Hasan menilai kepemimpinan pimpinan DPD yang otoriter hanya untuk kepentingan pribadi.
"Kita selama dua tahun ini sudah cukup diam dengan kepemimpinan yang cukup otoriter dipaksakan hanya untuk kepentingan pribadi pimpinan DPD RI," kata Hasan saat jumpa pers di Pulau Dua Resto, Senayan, Jakarta, Selasa (16/7)
"Puncaknya memang pada sidang paripurna. Ada kesewenang-wenangan pimpinan merancang tata tertib yang mereka rancang dan susun sendiri,” sambungnya.
Hasan menjelaskan bahwa perubahan tata tertib dilakukan tanpa prosedur yang benar, serupa dengan alasan kekalahan omnibus law di Mahkamah Konstitusi.

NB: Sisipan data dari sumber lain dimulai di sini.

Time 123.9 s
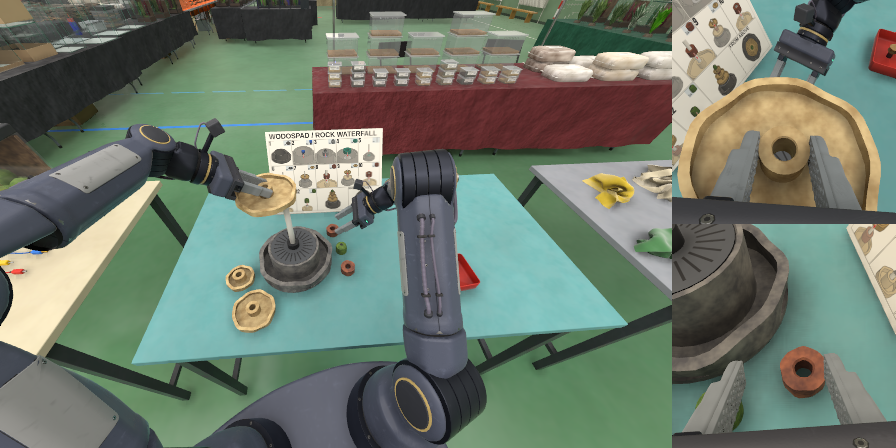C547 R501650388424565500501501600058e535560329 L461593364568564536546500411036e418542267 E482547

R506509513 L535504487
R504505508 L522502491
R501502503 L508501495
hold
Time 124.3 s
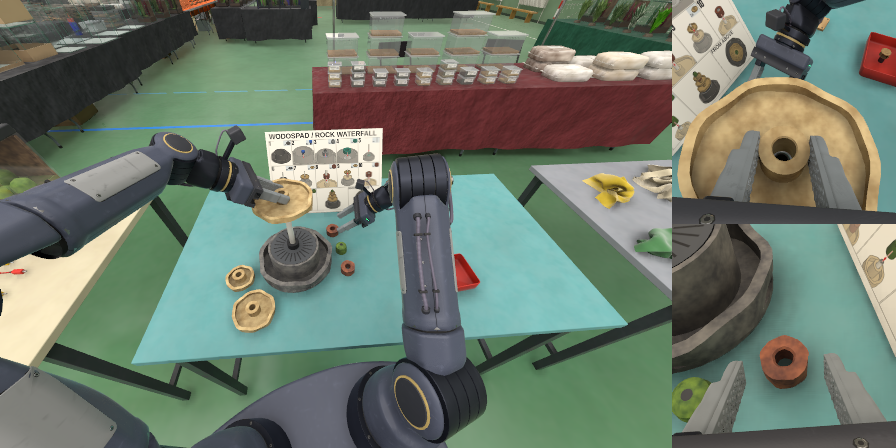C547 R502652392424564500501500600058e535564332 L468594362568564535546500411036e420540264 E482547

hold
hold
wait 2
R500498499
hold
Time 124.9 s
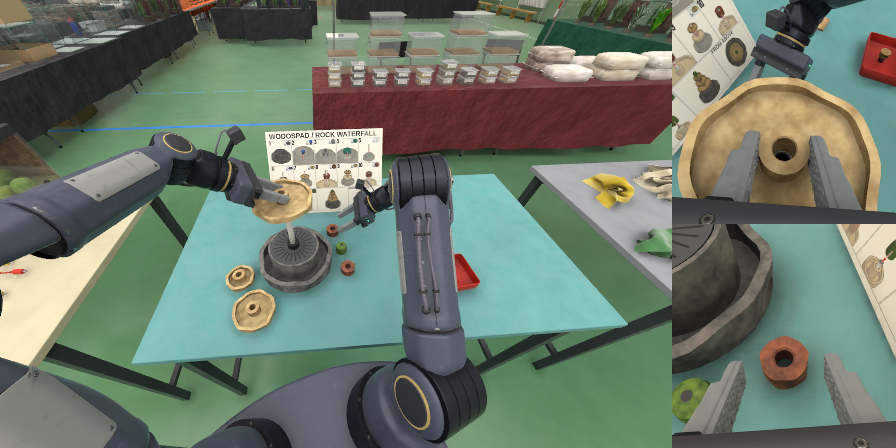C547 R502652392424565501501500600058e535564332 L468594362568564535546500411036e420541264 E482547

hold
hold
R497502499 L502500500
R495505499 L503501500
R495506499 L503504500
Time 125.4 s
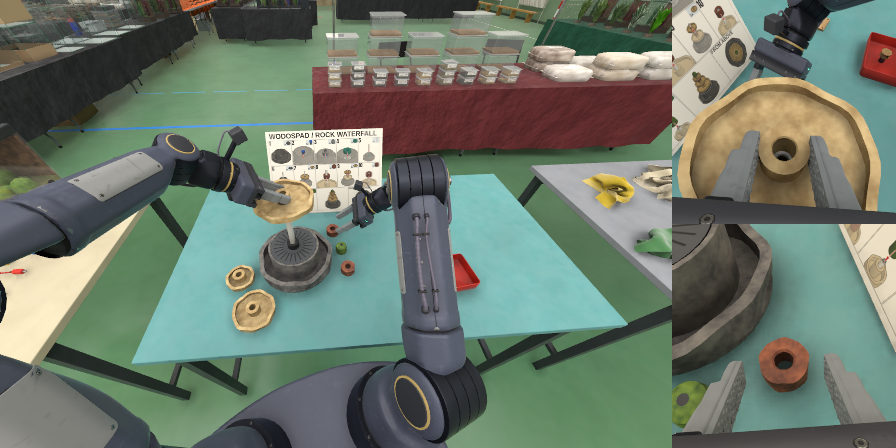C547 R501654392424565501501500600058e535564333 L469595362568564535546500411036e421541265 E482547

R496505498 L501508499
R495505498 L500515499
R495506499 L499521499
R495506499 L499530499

Ia menyoroti tata tertib yang digunakan adalah Tata Tertib Nomor 1 Tahun 2022 yang berdasarkan sub wilayah, tetapi pimpinan DPD RI berusaha mengubahnya dengan membentuk Tim Kerja (Timja).

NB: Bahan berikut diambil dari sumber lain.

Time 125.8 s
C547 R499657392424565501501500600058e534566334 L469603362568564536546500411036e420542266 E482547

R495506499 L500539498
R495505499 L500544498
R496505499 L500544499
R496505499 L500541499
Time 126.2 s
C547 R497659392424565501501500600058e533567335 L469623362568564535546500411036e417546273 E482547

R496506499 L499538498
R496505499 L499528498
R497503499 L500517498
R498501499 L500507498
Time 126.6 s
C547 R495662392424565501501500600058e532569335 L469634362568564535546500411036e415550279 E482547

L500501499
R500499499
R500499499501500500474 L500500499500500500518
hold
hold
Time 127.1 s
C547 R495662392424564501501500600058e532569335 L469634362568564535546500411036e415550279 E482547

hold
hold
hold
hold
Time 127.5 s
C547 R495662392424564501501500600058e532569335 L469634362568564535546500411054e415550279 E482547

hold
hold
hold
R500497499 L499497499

"Dalam sidang paripurna Timja tidak berhak menyampaikan sesuatu itu sendiri. Kata mereka perubahannya 3-5 persen, itu berbahaya," kata Hasan.
Sebab, kata Hasan, menghilangkan hak-hak anggota yang baru atau bahkan seluruh anggota.
"Menghilangkan hak-hak daripada anggota itu persoalan serius,” kata Hasan.
“Yang lebih lucu lagi pemimpinan MPR, hanya dipilih 21 orang. Ini dugaan kita setelah mereka melakukan deklarasi mereka membuat aturan-aturan yang menguntungkan calon pimpinan yang sekarang mereka usung," sambungnya.